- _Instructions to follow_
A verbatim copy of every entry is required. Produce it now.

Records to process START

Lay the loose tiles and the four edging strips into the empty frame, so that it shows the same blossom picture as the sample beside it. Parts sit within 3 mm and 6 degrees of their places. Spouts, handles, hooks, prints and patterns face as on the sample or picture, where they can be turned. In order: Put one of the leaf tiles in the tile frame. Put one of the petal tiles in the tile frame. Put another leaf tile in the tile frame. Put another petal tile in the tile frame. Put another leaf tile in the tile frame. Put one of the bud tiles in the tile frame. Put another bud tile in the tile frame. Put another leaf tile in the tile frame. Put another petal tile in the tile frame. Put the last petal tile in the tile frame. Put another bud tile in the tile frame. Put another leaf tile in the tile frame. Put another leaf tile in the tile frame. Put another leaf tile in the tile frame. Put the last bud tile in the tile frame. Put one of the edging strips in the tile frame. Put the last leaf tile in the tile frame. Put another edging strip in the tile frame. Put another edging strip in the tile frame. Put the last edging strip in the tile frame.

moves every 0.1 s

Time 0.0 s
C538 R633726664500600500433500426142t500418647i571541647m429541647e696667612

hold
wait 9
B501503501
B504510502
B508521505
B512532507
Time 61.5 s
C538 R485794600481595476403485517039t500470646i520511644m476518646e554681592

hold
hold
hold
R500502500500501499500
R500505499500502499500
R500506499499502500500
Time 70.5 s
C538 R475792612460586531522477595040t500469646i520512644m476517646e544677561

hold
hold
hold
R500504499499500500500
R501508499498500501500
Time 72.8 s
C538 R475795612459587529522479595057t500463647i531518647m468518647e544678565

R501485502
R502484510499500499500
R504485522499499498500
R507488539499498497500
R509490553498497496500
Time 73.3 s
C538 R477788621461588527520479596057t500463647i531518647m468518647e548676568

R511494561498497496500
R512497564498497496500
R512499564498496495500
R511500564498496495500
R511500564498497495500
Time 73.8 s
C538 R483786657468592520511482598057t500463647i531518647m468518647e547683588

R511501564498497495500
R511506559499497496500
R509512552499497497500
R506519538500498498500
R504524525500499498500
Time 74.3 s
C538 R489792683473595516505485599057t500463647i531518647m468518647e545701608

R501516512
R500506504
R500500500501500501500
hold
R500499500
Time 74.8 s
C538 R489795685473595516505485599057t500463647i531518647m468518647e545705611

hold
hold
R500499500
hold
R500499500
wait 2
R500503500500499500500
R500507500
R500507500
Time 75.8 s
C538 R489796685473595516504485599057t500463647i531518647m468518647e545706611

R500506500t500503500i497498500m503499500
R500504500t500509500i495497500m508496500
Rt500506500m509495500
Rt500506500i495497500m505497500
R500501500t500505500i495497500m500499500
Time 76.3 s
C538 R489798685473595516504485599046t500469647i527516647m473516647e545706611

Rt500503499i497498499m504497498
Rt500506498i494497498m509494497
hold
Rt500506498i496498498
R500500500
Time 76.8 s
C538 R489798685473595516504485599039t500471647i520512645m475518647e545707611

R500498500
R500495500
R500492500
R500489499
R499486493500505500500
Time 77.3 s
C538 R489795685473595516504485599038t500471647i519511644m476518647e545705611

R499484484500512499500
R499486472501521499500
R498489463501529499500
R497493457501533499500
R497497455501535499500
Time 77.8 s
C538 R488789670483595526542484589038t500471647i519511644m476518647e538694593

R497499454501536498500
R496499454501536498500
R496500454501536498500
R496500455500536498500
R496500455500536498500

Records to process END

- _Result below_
Lay the loose tiles and the four edging strips into the empty frame, so that it shows the same blossom picture as the sample beside it. Parts sit within 3 mm and 6 degrees of their places. Spouts, handles, hooks, prints and patterns face as on the sample or picture, where they can be turned. In order: Put one of the leaf tiles in the tile frame. Put one of the petal tiles in the tile frame. Put another leaf tile in the tile frame. Put another petal tile in the tile frame. Put another leaf tile in the tile frame. Put one of the bud tiles in the tile frame. Put another bud tile in the tile frame. Put another leaf tile in the tile frame. Put another petal tile in the tile frame. Put the last petal tile in the tile frame. Put another bud tile in the tile frame. Put another leaf tile in the tile frame. Put another leaf tile in the tile frame. Put another leaf tile in the tile frame. Put the last bud tile in the tile frame. Put one of the edging strips in the tile frame. Put the last leaf tile in the tile frame. Put another edging strip in the tile frame. Put another edging strip in the tile frame. Put the last edging strip in the tile frame.

moves every 0.1 s

Time 0.0 s
C538 R633726664500600500433500426142t500418647i571541647m429541647e696667612

hold
wait 9
B501503501
B504510502
B508521505
B512532507
Time 61.5 s
C538 R485794600481595476403485517039t500470646i520511644m476518646e554681592

hold
hold
hold
R500502500500501499500
R500505499500502499500
R500506499499502500500
Time 70.5 s
C538 R475792612460586531522477595040t500469646i520512644m476517646e544677561

hold
hold
hold
R500504499499500500500
R501508499498500501500
Time 72.8 s
C538 R475795612459587529522479595057t500463647i531518647m468518647e544678565

R501485502
R502484510499500499500
R504485522499499498500
R507488539499498497500
R509490553498497496500
Time 73.3 s
C538 R477788621461588527520479596057t500463647i531518647m468518647e548676568

R511494561498497496500
R512497564498497496500
R512499564498496495500
R511500564498496495500
R511500564498497495500
Time 73.8 s
C538 R483786657468592520511482598057t500463647i531518647m468518647e547683588

R511501564498497495500
R511506559499497496500
R509512552499497497500
R506519538500498498500
R504524525500499498500
Time 74.3 s
C538 R489792683473595516505485599057t500463647i531518647m468518647e545701608

R501516512
R500506504
R500500500501500501500
hold
R500499500
Time 74.8 s
C538 R489795685473595516505485599057t500463647i531518647m468518647e545705611

hold
hold
R500499500
hold
R500499500
wait 2
R500503500500499500500
R500507500
R500507500
Time 75.8 s
C538 R489796685473595516504485599057t500463647i531518647m468518647e545706611

R500506500t500503500i497498500m503499500
R500504500t500509500i495497500m508496500
Rt500506500m509495500
Rt500506500i495497500m505497500
R500501500t500505500i495497500m500499500
Time 76.3 s
C538 R489798685473595516504485599046t500469647i527516647m473516647e545706611

Rt500503499i497498499m504497498
Rt500506498i494497498m509494497
hold
Rt500506498i496498498
R500500500
Time 76.8 s
C538 R489798685473595516504485599039t500471647i520512645m475518647e545707611

R500498500
R500495500
R500492500
R500489499
R499486493500505500500
Time 77.3 s
C538 R489795685473595516504485599038t500471647i519511644m476518647e545705611

R499484484500512499500
R499486472501521499500
R498489463501529499500
R497493457501533499500
R497497455501535499500
Time 77.8 s
C538 R488789670483595526542484589038t500471647i519511644m476518647e538694593

R497499454501536498500
R496499454501536498500
R496500454501536498500
R496500455500536498500
R496500455500536498500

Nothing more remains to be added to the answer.